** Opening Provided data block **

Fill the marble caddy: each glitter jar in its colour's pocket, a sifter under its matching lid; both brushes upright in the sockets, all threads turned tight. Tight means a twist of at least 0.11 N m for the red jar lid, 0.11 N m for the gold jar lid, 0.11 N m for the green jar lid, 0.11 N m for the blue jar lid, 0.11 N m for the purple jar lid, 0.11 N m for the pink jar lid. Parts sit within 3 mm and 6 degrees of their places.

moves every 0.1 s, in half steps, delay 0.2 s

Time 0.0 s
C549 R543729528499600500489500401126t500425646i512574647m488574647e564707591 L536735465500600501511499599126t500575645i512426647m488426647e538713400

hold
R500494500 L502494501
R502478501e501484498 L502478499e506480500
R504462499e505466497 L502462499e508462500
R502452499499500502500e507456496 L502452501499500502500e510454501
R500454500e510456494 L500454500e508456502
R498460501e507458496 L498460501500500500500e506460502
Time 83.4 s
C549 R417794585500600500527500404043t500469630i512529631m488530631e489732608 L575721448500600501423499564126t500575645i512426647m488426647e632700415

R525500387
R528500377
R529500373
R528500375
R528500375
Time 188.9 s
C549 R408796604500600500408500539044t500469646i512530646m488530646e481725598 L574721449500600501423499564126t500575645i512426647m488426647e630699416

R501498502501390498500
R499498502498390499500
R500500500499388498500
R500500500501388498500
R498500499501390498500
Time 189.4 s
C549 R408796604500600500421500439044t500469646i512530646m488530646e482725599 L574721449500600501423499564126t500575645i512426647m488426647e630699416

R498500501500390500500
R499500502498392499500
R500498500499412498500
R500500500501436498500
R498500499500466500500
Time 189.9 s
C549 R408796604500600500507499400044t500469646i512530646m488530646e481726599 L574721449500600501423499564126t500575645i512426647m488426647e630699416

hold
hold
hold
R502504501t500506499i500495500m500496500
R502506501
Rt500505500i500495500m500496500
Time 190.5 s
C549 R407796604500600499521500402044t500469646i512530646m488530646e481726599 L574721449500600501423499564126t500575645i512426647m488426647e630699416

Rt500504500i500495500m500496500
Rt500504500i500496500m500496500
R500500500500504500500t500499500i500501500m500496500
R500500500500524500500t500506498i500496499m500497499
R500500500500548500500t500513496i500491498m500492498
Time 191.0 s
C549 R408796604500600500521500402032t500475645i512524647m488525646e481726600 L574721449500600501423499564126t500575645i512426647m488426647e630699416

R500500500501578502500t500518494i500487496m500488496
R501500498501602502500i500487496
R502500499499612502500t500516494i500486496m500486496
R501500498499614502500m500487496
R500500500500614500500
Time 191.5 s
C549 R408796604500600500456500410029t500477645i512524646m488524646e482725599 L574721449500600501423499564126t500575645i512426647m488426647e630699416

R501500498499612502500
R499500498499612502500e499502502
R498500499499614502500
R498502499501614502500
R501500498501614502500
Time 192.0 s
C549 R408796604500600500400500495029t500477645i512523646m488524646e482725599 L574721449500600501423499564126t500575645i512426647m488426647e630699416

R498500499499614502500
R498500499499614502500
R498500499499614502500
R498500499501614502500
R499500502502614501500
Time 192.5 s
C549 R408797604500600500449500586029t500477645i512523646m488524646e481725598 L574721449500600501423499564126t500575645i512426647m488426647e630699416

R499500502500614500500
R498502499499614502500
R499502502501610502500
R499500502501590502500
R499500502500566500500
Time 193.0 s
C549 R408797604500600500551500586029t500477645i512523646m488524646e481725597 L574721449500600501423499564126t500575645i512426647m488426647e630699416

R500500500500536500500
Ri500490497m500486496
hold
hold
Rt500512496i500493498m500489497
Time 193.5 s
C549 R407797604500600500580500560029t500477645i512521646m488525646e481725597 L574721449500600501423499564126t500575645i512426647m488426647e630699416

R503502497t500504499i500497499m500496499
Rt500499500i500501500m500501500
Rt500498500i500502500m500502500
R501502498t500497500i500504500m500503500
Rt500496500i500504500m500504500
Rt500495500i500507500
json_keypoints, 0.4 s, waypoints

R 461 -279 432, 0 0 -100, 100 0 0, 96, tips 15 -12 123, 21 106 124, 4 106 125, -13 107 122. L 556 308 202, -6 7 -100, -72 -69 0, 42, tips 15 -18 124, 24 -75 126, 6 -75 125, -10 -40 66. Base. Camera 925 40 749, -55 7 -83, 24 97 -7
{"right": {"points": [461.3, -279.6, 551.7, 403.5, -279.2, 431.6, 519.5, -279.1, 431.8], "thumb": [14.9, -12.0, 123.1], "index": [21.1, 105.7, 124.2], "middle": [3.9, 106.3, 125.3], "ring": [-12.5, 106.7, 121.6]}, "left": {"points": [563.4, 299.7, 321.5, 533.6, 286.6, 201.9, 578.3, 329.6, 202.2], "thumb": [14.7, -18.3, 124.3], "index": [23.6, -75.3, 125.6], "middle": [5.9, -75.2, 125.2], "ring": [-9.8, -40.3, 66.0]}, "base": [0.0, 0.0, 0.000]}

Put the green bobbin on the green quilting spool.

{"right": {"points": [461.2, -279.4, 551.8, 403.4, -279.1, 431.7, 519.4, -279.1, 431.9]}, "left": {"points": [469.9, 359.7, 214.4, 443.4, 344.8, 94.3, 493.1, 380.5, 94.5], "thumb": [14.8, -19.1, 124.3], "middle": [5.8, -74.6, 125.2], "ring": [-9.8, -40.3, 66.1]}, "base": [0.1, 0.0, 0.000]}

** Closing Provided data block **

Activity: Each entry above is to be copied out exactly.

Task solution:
Fill the marble caddy: each glitter jar in its colour's pocket, a sifter under its matching lid; both brushes upright in the sockets, all threads turned tight. Tight means a twist of at least 0.11 N m for the red jar lid, 0.11 N m for the gold jar lid, 0.11 N m for the green jar lid, 0.11 N m for the blue jar lid, 0.11 N m for the purple jar lid, 0.11 N m for the pink jar lid. Parts sit within 3 mm and 6 degrees of their places.

moves every 0.1 s, in half steps, delay 0.2 s

Time 0.0 s
C549 R543729528499600500489500401126t500425646i512574647m488574647e564707591 L536735465500600501511499599126t500575645i512426647m488426647e538713400

hold
R500494500 L502494501
R502478501e501484498 L502478499e506480500
R504462499e505466497 L502462499e508462500
R502452499499500502500e507456496 L502452501499500502500e510454501
R500454500e510456494 L500454500e508456502
R498460501e507458496 L498460501500500500500e506460502
Time 83.4 s
C549 R417794585500600500527500404043t500469630i512529631m488530631e489732608 L575721448500600501423499564126t500575645i512426647m488426647e632700415

R525500387
R528500377
R529500373
R528500375
R528500375
Time 188.9 s
C549 R408796604500600500408500539044t500469646i512530646m488530646e481725598 L574721449500600501423499564126t500575645i512426647m488426647e630699416

R501498502501390498500
R499498502498390499500
R500500500499388498500
R500500500501388498500
R498500499501390498500
Time 189.4 s
C549 R408796604500600500421500439044t500469646i512530646m488530646e482725599 L574721449500600501423499564126t500575645i512426647m488426647e630699416

R498500501500390500500
R499500502498392499500
R500498500499412498500
R500500500501436498500
R498500499500466500500
Time 189.9 s
C549 R408796604500600500507499400044t500469646i512530646m488530646e481726599 L574721449500600501423499564126t500575645i512426647m488426647e630699416

hold
hold
hold
R502504501t500506499i500495500m500496500
R502506501
Rt500505500i500495500m500496500
Time 190.5 s
C549 R407796604500600499521500402044t500469646i512530646m488530646e481726599 L574721449500600501423499564126t500575645i512426647m488426647e630699416

Rt500504500i500495500m500496500
Rt500504500i500496500m500496500
R500500500500504500500t500499500i500501500m500496500
R500500500500524500500t500506498i500496499m500497499
R500500500500548500500t500513496i500491498m500492498
Time 191.0 s
C549 R408796604500600500521500402032t500475645i512524647m488525646e481726600 L574721449500600501423499564126t500575645i512426647m488426647e630699416

R500500500501578502500t500518494i500487496m500488496
R501500498501602502500i500487496
R502500499499612502500t500516494i500486496m500486496
R501500498499614502500m500487496
R500500500500614500500
Time 191.5 s
C549 R408796604500600500456500410029t500477645i512524646m488524646e482725599 L574721449500600501423499564126t500575645i512426647m488426647e630699416

R501500498499612502500
R499500498499612502500e499502502
R498500499499614502500
R498502499501614502500
R501500498501614502500
Time 192.0 s
C549 R408796604500600500400500495029t500477645i512523646m488524646e482725599 L574721449500600501423499564126t500575645i512426647m488426647e630699416

R498500499499614502500
R498500499499614502500
R498500499499614502500
R498500499501614502500
R499500502502614501500
Time 192.5 s
C549 R408797604500600500449500586029t500477645i512523646m488524646e481725598 L574721449500600501423499564126t500575645i512426647m488426647e630699416

R499500502500614500500
R498502499499614502500
R499502502501610502500
R499500502501590502500
R499500502500566500500
Time 193.0 s
C549 R408797604500600500551500586029t500477645i512523646m488524646e481725597 L574721449500600501423499564126t500575645i512426647m488426647e630699416

R500500500500536500500
Ri500490497m500486496
hold
hold
Rt500512496i500493498m500489497
Time 193.5 s
C549 R407797604500600500580500560029t500477645i512521646m488525646e481725597 L574721449500600501423499564126t500575645i512426647m488426647e630699416

R503502497t500504499i500497499m500496499
Rt500499500i500501500m500501500
Rt500498500i500502500m500502500
R501502498t500497500i500504500m500503500
Rt500496500i500504500m500504500
Rt500495500i500507500
json_keypoints, 0.4 s, waypoints

R 461 -279 432, 0 0 -100, 100 0 0, 96, tips 15 -12 123, 21 106 124, 4 106 125, -13 107 122. L 556 308 202, -6 7 -100, -72 -69 0, 42, tips 15 -18 124, 24 -75 126, 6 -75 125, -10 -40 66. Base. Camera 925 40 749, -55 7 -83, 24 97 -7
{"right": {"points": [461.3, -279.6, 551.7, 403.5, -279.2, 431.6, 519.5, -279.1, 431.8], "thumb": [14.9, -12.0, 123.1], "index": [21.1, 105.7, 124.2], "middle": [3.9, 106.3, 125.3], "ring": [-12.5, 106.7, 121.6]}, "left": {"points": [563.4, 299.7, 321.5, 533.6, 286.6, 201.9, 578.3, 329.6, 202.2], "thumb": [14.7, -18.3, 124.3], "index": [23.6, -75.3, 125.6], "middle": [5.9, -75.2, 125.2], "ring": [-9.8, -40.3, 66.0]}, "base": [0.0, 0.0, 0.000]}

Put the green bobbin on the green quilting spool.

{"right": {"points": [461.2, -279.4, 551.8, 403.4, -279.1, 431.7, 519.4, -279.1, 431.9]}, "left": {"points": [469.9, 359.7, 214.4, 443.4, 344.8, 94.3, 493.1, 380.5, 94.5], "thumb": [14.8, -19.1, 124.3], "middle": [5.8, -74.6, 125.2], "ring": [-9.8, -40.3, 66.1]}, "base": [0.1, 0.0, 0.000]}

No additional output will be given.